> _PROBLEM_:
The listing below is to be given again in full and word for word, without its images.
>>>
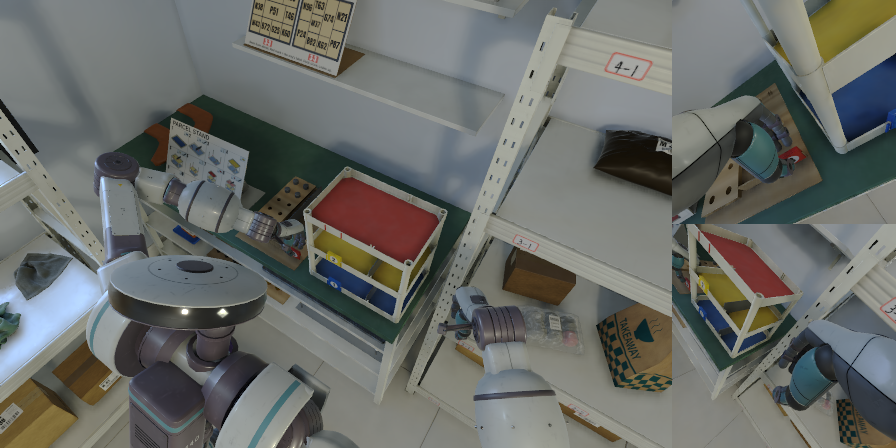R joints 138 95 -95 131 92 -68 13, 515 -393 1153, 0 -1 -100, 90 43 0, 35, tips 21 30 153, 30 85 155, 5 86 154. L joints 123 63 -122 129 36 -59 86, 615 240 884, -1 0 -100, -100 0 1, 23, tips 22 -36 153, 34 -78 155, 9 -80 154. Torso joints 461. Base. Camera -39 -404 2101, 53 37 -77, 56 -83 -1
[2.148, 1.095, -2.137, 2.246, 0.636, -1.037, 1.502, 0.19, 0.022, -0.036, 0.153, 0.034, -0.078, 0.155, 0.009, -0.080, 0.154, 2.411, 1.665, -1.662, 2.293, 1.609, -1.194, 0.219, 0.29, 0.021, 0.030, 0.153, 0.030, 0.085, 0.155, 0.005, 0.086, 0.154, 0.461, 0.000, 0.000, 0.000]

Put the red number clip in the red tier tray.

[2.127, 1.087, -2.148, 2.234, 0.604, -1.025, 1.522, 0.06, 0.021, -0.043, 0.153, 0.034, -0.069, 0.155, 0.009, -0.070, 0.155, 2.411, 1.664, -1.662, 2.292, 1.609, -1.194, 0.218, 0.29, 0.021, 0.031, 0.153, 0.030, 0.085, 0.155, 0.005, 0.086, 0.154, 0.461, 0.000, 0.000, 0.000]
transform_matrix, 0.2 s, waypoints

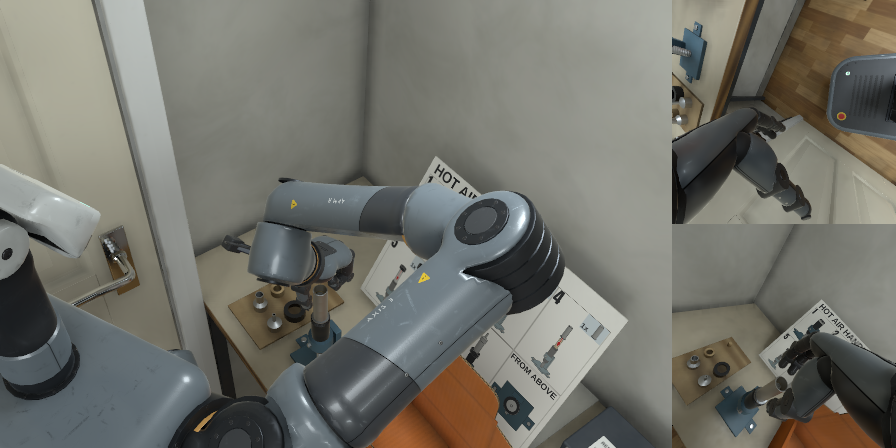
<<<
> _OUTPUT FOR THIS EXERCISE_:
R joints 138 95 -95 131 92 -68 13, 515 -393 1153, 0 -1 -100, 90 43 0, 35, tips 21 30 153, 30 85 155, 5 86 154. L joints 123 63 -122 129 36 -59 86, 615 240 884, -1 0 -100, -100 0 1, 23, tips 22 -36 153, 34 -78 155, 9 -80 154. Torso joints 461. Base. Camera -39 -404 2101, 53 37 -77, 56 -83 -1
[2.148, 1.095, -2.137, 2.246, 0.636, -1.037, 1.502, 0.19, 0.022, -0.036, 0.153, 0.034, -0.078, 0.155, 0.009, -0.080, 0.154, 2.411, 1.665, -1.662, 2.293, 1.609, -1.194, 0.219, 0.29, 0.021, 0.030, 0.153, 0.030, 0.085, 0.155, 0.005, 0.086, 0.154, 0.461, 0.000, 0.000, 0.000]

Put the red number clip in the red tier tray.

[2.127, 1.087, -2.148, 2.234, 0.604, -1.025, 1.522, 0.06, 0.021, -0.043, 0.153, 0.034, -0.069, 0.155, 0.009, -0.070, 0.155, 2.411, 1.664, -1.662, 2.292, 1.609, -1.194, 0.218, 0.29, 0.021, 0.031, 0.153, 0.030, 0.085, 0.155, 0.005, 0.086, 0.154, 0.461, 0.000, 0.000, 0.000]
transform_matrix, 0.2 s, waypoints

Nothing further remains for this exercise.